The militant movement whose agenda during the monarchy was to overthrow the regime and establish an Islamic state became a political party operating within the new regime and trying to advance its political agenda. The presence of the leaders of the Islamic Coalition Organization in various revolutionary foundations and institutions of the Islamic Republic made this organization one of the most powerful forces in the country. The constitutive body of the Islamic Coalition Organization, which had been a part of the now dissolved Islamic Republic Party for several years, made the necessary preparation for reorganizing and reinstituted the party in 1988. With a new Charter and a new Board of Directors, in hand, they became active in 1990 as the “Association of the Islamic Coalition.”  The organizational Charter, comprising 18 Articles and 14 Amendments, was approved by the Founding Board on May 26, 1990.   The Interior Ministry issued their official license in 1990, under the name, “the Society of Islamic Coalition;” which became The Islamic Coalition Party in 2003.[33] 

The dominance of the religious culture in the political structure of the country confined the political spectrum to two opposing views: Those who wanted tighter control of the government in both the social and the political arenas, and, those who were in favor of economic liberalization. These two factional divisions, commonly known as the Religious Right and the Religious Left, were the first of their kind.  The Combatant Clergy Association of Tehran and the Assembly of Combatant Clerics emerged from these ideological divisions within the regime.

Bazargan’s one-year tenure as the first prime minister of the Revolutionary government, posed serious epistemological and existential challenges to the core idea of the Iran Freedom Movement–the idea of combining political Islam with nationalist sentiments put forward in the 1960s.  

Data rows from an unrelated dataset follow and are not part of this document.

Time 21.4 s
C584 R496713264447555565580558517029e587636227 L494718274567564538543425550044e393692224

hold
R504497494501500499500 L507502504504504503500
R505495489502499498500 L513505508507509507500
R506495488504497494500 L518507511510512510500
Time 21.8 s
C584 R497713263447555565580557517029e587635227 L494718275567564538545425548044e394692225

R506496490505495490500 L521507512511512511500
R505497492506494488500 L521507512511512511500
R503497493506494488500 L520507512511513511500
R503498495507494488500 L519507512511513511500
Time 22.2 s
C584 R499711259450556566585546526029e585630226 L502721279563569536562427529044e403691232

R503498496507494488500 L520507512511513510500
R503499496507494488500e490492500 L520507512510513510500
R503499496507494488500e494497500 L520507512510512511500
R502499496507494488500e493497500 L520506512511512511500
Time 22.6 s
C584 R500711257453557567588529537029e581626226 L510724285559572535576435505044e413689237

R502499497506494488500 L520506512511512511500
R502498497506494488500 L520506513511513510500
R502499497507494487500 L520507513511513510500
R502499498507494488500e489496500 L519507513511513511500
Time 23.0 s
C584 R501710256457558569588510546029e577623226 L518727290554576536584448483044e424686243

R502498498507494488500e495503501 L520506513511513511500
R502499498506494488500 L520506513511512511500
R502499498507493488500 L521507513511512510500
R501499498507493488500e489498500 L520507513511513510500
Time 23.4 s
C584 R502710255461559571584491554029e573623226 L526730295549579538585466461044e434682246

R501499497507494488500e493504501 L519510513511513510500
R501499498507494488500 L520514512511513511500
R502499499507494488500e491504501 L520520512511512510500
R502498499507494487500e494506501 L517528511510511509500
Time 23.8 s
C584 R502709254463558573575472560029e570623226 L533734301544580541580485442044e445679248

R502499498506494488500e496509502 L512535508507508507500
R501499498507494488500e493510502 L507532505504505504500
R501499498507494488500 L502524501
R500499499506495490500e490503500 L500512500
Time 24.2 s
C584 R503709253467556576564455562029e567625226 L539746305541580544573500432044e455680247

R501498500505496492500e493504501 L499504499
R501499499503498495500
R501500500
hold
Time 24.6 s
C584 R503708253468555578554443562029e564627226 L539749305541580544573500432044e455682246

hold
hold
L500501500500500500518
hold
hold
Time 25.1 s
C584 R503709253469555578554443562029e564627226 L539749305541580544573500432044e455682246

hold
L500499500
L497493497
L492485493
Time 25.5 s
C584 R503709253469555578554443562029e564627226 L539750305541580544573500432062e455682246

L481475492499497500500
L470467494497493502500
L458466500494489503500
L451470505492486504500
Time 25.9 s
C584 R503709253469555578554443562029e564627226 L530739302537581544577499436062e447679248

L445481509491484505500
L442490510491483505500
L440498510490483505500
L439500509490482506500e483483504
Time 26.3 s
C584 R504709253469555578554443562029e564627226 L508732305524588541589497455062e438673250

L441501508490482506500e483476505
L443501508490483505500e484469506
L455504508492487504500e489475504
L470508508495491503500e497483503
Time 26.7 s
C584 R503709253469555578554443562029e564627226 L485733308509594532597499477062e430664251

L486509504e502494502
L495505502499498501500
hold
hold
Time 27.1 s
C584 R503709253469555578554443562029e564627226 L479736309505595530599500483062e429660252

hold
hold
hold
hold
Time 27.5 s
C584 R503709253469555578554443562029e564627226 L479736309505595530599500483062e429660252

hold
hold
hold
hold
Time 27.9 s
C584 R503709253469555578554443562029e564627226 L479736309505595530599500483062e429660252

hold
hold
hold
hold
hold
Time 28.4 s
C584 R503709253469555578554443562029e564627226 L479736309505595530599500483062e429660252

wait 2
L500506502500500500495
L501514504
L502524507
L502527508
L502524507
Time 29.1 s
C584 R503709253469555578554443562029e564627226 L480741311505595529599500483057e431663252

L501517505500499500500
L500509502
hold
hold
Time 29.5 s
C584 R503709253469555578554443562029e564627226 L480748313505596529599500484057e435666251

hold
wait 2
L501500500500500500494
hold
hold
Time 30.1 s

The establishment of a religious state by Shi’ite political fundamentalists posed a new problem for the apolitical fundamentalists. These apolitical fundamentalists were the individuals who stayed away from politics in order to promote religious culture. They believed that, based upon Shia teaching, all governments in the absence of The Hidden Twelfth Imam, are illegitimate, thus justifying their stance about staying away from the political arena. Mehdi Ha’eri is considered one of the most notable critics of political Islam and an ardent supporter of the separation of religion from politics. He acknowledges the legitimacy of democratic, non-religious government.  Ha’eri expressed these views in his Wisdom and Governance. There is a Shia political doctrine known as the Representation through Common Proprietorship. According to Ha’eri, this doctrine legitimizes the establishment of democratic governments based upon the people’s common ownership of their natural habitat which also allows them to collectively choose their advocates or representatives in the absence of the Hidden Imam.   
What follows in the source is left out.